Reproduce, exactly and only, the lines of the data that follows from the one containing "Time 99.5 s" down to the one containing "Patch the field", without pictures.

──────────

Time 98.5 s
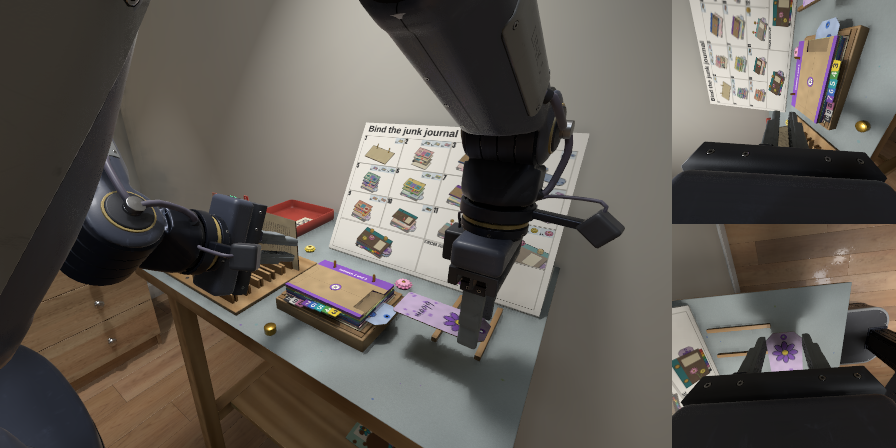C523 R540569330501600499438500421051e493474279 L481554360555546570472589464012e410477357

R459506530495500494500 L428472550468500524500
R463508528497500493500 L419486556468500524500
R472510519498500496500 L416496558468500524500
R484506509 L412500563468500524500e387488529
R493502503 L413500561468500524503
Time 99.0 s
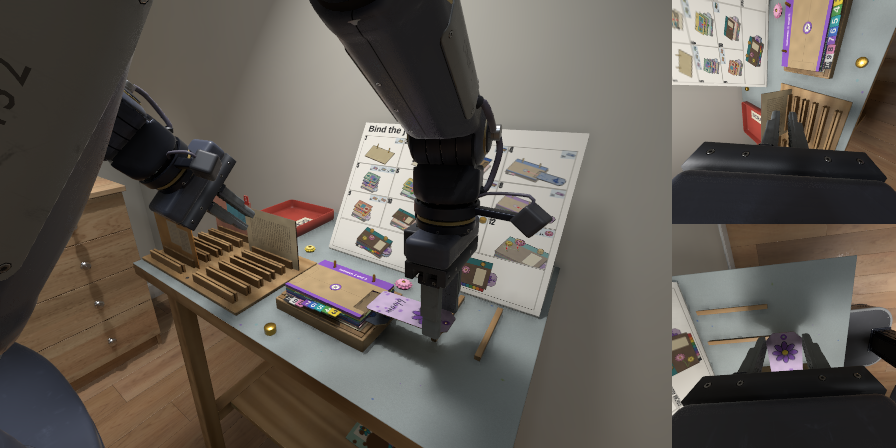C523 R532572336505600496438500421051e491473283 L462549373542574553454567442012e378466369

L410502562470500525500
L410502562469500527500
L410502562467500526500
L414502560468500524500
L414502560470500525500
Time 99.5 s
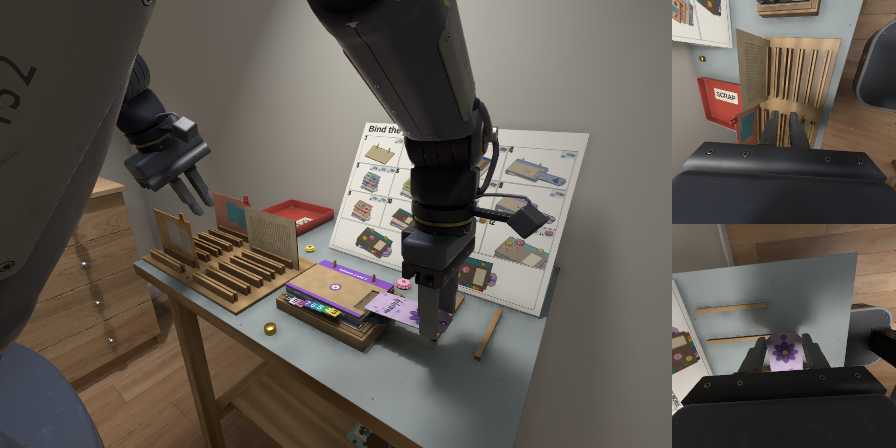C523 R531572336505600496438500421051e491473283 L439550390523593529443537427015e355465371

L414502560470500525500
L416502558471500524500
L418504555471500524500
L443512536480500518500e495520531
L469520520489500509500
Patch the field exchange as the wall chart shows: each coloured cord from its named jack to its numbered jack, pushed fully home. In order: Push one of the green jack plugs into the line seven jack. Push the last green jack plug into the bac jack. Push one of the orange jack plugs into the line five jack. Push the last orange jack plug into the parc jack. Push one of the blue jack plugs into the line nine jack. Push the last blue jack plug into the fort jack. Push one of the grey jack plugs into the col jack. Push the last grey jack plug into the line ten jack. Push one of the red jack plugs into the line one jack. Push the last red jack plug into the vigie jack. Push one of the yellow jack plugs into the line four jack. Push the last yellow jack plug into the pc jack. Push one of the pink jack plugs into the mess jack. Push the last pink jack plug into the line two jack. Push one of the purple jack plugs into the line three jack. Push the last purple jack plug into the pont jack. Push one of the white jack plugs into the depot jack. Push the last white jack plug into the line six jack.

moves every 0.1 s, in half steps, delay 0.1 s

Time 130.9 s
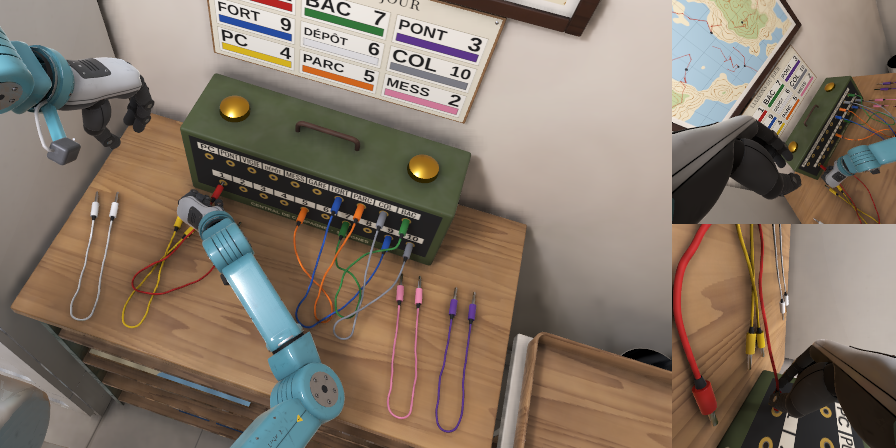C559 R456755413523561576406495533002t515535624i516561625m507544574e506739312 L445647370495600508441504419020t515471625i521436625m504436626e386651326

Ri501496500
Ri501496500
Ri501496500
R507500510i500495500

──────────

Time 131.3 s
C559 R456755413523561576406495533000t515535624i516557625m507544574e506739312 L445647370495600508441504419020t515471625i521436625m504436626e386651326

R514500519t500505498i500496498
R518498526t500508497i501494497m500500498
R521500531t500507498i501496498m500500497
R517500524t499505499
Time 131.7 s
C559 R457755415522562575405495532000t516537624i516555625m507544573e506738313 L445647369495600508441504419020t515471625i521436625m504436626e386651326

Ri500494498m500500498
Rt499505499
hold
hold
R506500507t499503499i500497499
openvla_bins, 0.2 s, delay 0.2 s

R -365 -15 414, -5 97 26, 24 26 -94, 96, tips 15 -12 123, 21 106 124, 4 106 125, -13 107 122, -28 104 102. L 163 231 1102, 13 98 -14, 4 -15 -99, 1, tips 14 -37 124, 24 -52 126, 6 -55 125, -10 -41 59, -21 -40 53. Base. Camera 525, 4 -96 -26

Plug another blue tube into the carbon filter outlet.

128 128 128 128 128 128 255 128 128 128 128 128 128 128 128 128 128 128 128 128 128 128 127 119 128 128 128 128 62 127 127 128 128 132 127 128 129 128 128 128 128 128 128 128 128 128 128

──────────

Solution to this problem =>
Time 99.5 s
C523 R531572336505600496438500421051e491473283 L439550390523593529443537427015e355465371

L414502560470500525500
L416502558471500524500
L418504555471500524500
L443512536480500518500e495520531
L469520520489500509500
Patch the field exchange as the wall chart shows: each coloured cord from its named jack to its numbered jack, pushed fully home. In order: Push one of the green jack plugs into the line seven jack. Push the last green jack plug into the bac jack. Push one of the orange jack plugs into the line five jack. Push the last orange jack plug into the parc jack. Push one of the blue jack plugs into the line nine jack. Push the last blue jack plug into the fort jack. Push one of the grey jack plugs into the col jack. Push the last grey jack plug into the line ten jack. Push one of the red jack plugs into the line one jack. Push the last red jack plug into the vigie jack. Push one of the yellow jack plugs into the line four jack. Push the last yellow jack plug into the pc jack. Push one of the pink jack plugs into the mess jack. Push the last pink jack plug into the line two jack. Push one of the purple jack plugs into the line three jack. Push the last purple jack plug into the pont jack. Push one of the white jack plugs into the depot jack. Push the last white jack plug into the line six jack.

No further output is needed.